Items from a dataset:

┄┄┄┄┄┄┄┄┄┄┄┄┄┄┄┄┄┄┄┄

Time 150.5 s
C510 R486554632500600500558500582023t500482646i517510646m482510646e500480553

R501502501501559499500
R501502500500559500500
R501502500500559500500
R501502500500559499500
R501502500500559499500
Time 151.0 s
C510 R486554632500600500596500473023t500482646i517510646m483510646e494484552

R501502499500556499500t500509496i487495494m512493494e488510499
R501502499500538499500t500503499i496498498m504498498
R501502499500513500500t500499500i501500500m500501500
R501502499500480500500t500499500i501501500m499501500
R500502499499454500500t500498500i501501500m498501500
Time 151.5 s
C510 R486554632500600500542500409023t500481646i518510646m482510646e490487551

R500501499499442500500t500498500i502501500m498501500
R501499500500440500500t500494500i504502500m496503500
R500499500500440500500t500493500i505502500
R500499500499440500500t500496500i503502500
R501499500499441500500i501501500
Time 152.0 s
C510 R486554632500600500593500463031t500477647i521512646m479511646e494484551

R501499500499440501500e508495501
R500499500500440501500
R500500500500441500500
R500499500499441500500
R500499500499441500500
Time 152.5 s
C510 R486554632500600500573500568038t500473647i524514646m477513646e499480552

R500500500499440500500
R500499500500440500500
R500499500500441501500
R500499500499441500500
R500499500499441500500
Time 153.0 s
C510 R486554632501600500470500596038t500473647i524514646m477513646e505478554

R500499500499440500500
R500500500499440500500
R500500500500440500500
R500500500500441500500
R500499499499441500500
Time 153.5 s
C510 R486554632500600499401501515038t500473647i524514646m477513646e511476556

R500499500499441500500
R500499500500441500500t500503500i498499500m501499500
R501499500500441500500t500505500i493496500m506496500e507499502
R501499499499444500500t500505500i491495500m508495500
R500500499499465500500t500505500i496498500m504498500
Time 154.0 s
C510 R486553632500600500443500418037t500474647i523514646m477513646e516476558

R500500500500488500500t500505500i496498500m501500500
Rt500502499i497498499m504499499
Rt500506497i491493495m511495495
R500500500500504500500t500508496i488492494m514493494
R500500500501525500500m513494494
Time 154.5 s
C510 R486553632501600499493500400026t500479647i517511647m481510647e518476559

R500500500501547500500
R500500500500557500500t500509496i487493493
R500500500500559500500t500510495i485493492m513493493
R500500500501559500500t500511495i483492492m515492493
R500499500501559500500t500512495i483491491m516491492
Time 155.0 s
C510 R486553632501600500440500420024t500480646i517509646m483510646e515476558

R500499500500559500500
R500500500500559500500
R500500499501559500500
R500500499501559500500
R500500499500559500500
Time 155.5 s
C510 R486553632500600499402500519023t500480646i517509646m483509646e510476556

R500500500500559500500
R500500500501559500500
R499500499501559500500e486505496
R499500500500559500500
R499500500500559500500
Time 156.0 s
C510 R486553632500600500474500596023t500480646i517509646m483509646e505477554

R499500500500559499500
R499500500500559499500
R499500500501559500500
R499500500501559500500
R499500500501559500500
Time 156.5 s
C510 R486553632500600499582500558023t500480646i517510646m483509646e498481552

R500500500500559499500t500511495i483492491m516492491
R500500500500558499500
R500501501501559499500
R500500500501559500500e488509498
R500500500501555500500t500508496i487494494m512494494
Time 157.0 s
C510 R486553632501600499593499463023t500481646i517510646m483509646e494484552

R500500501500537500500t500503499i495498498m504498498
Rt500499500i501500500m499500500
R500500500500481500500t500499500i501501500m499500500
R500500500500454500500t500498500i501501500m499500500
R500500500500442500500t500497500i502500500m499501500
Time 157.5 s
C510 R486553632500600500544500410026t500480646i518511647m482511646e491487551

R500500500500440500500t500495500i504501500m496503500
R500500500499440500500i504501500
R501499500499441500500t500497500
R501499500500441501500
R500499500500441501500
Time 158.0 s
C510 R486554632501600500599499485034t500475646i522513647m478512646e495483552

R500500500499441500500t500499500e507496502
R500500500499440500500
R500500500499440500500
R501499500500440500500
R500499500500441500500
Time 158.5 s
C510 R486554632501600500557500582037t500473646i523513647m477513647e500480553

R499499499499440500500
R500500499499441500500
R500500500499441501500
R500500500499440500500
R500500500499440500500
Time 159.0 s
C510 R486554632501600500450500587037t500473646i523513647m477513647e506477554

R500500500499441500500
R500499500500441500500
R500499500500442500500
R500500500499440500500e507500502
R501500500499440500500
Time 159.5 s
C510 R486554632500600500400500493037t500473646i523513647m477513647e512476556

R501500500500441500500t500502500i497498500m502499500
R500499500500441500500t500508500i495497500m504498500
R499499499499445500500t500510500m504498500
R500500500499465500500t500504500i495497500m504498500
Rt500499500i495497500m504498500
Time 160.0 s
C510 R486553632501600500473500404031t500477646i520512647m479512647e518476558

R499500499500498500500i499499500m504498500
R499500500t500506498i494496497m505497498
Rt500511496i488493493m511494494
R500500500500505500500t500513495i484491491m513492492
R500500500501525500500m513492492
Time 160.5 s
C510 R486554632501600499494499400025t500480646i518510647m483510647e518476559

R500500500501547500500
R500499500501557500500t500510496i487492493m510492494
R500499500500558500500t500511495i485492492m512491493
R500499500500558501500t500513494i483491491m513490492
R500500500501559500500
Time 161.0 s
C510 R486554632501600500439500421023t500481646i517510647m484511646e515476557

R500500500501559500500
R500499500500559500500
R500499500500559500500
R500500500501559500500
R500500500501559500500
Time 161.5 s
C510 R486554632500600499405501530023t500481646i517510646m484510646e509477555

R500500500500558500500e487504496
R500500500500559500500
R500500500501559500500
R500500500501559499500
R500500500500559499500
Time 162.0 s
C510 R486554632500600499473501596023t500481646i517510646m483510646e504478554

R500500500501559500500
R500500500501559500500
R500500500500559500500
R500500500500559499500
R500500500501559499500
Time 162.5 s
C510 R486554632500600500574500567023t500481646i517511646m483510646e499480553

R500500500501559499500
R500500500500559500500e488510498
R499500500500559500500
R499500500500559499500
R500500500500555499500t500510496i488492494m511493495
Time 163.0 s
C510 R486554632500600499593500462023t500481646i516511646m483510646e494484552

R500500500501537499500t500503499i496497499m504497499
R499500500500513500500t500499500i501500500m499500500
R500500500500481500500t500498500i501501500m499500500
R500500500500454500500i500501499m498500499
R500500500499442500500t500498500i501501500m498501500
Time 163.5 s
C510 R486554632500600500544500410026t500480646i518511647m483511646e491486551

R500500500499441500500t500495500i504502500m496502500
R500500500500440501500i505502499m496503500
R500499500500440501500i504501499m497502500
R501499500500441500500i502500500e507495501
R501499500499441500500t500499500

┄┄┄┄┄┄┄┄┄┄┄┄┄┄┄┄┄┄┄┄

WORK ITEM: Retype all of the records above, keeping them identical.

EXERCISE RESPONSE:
Time 150.5 s
C510 R486554632500600500558500582023t500482646i517510646m482510646e500480553

R501502501501559499500
R501502500500559500500
R501502500500559500500
R501502500500559499500
R501502500500559499500
Time 151.0 s
C510 R486554632500600500596500473023t500482646i517510646m483510646e494484552

R501502499500556499500t500509496i487495494m512493494e488510499
R501502499500538499500t500503499i496498498m504498498
R501502499500513500500t500499500i501500500m500501500
R501502499500480500500t500499500i501501500m499501500
R500502499499454500500t500498500i501501500m498501500
Time 151.5 s
C510 R486554632500600500542500409023t500481646i518510646m482510646e490487551

R500501499499442500500t500498500i502501500m498501500
R501499500500440500500t500494500i504502500m496503500
R500499500500440500500t500493500i505502500
R500499500499440500500t500496500i503502500
R501499500499441500500i501501500
Time 152.0 s
C510 R486554632500600500593500463031t500477647i521512646m479511646e494484551

R501499500499440501500e508495501
R500499500500440501500
R500500500500441500500
R500499500499441500500
R500499500499441500500
Time 152.5 s
C510 R486554632500600500573500568038t500473647i524514646m477513646e499480552

R500500500499440500500
R500499500500440500500
R500499500500441501500
R500499500499441500500
R500499500499441500500
Time 153.0 s
C510 R486554632501600500470500596038t500473647i524514646m477513646e505478554

R500499500499440500500
R500500500499440500500
R500500500500440500500
R500500500500441500500
R500499499499441500500
Time 153.5 s
C510 R486554632500600499401501515038t500473647i524514646m477513646e511476556

R500499500499441500500
R500499500500441500500t500503500i498499500m501499500
R501499500500441500500t500505500i493496500m506496500e507499502
R501499499499444500500t500505500i491495500m508495500
R500500499499465500500t500505500i496498500m504498500
Time 154.0 s
C510 R486553632500600500443500418037t500474647i523514646m477513646e516476558

R500500500500488500500t500505500i496498500m501500500
Rt500502499i497498499m504499499
Rt500506497i491493495m511495495
R500500500500504500500t500508496i488492494m514493494
R500500500501525500500m513494494
Time 154.5 s
C510 R486553632501600499493500400026t500479647i517511647m481510647e518476559

R500500500501547500500
R500500500500557500500t500509496i487493493
R500500500500559500500t500510495i485493492m513493493
R500500500501559500500t500511495i483492492m515492493
R500499500501559500500t500512495i483491491m516491492
Time 155.0 s
C510 R486553632501600500440500420024t500480646i517509646m483510646e515476558

R500499500500559500500
R500500500500559500500
R500500499501559500500
R500500499501559500500
R500500499500559500500
Time 155.5 s
C510 R486553632500600499402500519023t500480646i517509646m483509646e510476556

R500500500500559500500
R500500500501559500500
R499500499501559500500e486505496
R499500500500559500500
R499500500500559500500
Time 156.0 s
C510 R486553632500600500474500596023t500480646i517509646m483509646e505477554

R499500500500559499500
R499500500500559499500
R499500500501559500500
R499500500501559500500
R499500500501559500500
Time 156.5 s
C510 R486553632500600499582500558023t500480646i517510646m483509646e498481552

R500500500500559499500t500511495i483492491m516492491
R500500500500558499500
R500501501501559499500
R500500500501559500500e488509498
R500500500501555500500t500508496i487494494m512494494
Time 157.0 s
C510 R486553632501600499593499463023t500481646i517510646m483509646e494484552

R500500501500537500500t500503499i495498498m504498498
Rt500499500i501500500m499500500
R500500500500481500500t500499500i501501500m499500500
R500500500500454500500t500498500i501501500m499500500
R500500500500442500500t500497500i502500500m499501500
Time 157.5 s
C510 R486553632500600500544500410026t500480646i518511647m482511646e491487551

R500500500500440500500t500495500i504501500m496503500
R500500500499440500500i504501500
R501499500499441500500t500497500
R501499500500441501500
R500499500500441501500
Time 158.0 s
C510 R486554632501600500599499485034t500475646i522513647m478512646e495483552

R500500500499441500500t500499500e507496502
R500500500499440500500
R500500500499440500500
R501499500500440500500
R500499500500441500500
Time 158.5 s
C510 R486554632501600500557500582037t500473646i523513647m477513647e500480553

R499499499499440500500
R500500499499441500500
R500500500499441501500
R500500500499440500500
R500500500499440500500
Time 159.0 s
C510 R486554632501600500450500587037t500473646i523513647m477513647e506477554

R500500500499441500500
R500499500500441500500
R500499500500442500500
R500500500499440500500e507500502
R501500500499440500500
Time 159.5 s
C510 R486554632500600500400500493037t500473646i523513647m477513647e512476556

R501500500500441500500t500502500i497498500m502499500
R500499500500441500500t500508500i495497500m504498500
R499499499499445500500t500510500m504498500
R500500500499465500500t500504500i495497500m504498500
Rt500499500i495497500m504498500
Time 160.0 s
C510 R486553632501600500473500404031t500477646i520512647m479512647e518476558

R499500499500498500500i499499500m504498500
R499500500t500506498i494496497m505497498
Rt500511496i488493493m511494494
R500500500500505500500t500513495i484491491m513492492
R500500500501525500500m513492492
Time 160.5 s
C510 R486554632501600499494499400025t500480646i518510647m483510647e518476559

R500500500501547500500
R500499500501557500500t500510496i487492493m510492494
R500499500500558500500t500511495i485492492m512491493
R500499500500558501500t500513494i483491491m513490492
R500500500501559500500
Time 161.0 s
C510 R486554632501600500439500421023t500481646i517510647m484511646e515476557

R500500500501559500500
R500499500500559500500
R500499500500559500500
R500500500501559500500
R500500500501559500500
Time 161.5 s
C510 R486554632500600499405501530023t500481646i517510646m484510646e509477555

R500500500500558500500e487504496
R500500500500559500500
R500500500501559500500
R500500500501559499500
R500500500500559499500
Time 162.0 s
C510 R486554632500600499473501596023t500481646i517510646m483510646e504478554

R500500500501559500500
R500500500501559500500
R500500500500559500500
R500500500500559499500
R500500500501559499500
Time 162.5 s
C510 R486554632500600500574500567023t500481646i517511646m483510646e499480553

R500500500501559499500
R500500500500559500500e488510498
R499500500500559500500
R499500500500559499500
R500500500500555499500t500510496i488492494m511493495
Time 163.0 s
C510 R486554632500600499593500462023t500481646i516511646m483510646e494484552

R500500500501537499500t500503499i496497499m504497499
R499500500500513500500t500499500i501500500m499500500
R500500500500481500500t500498500i501501500m499500500
R500500500500454500500i500501499m498500499
R500500500499442500500t500498500i501501500m498501500
Time 163.5 s
C510 R486554632500600500544500410026t500480646i518511647m483511646e491486551

R500500500499441500500t500495500i504502500m496502500
R500500500500440501500i505502499m496503500
R500499500500440501500i504501499m497502500
R501499500500441500500i502500500e507495501
R501499500499441500500t500499500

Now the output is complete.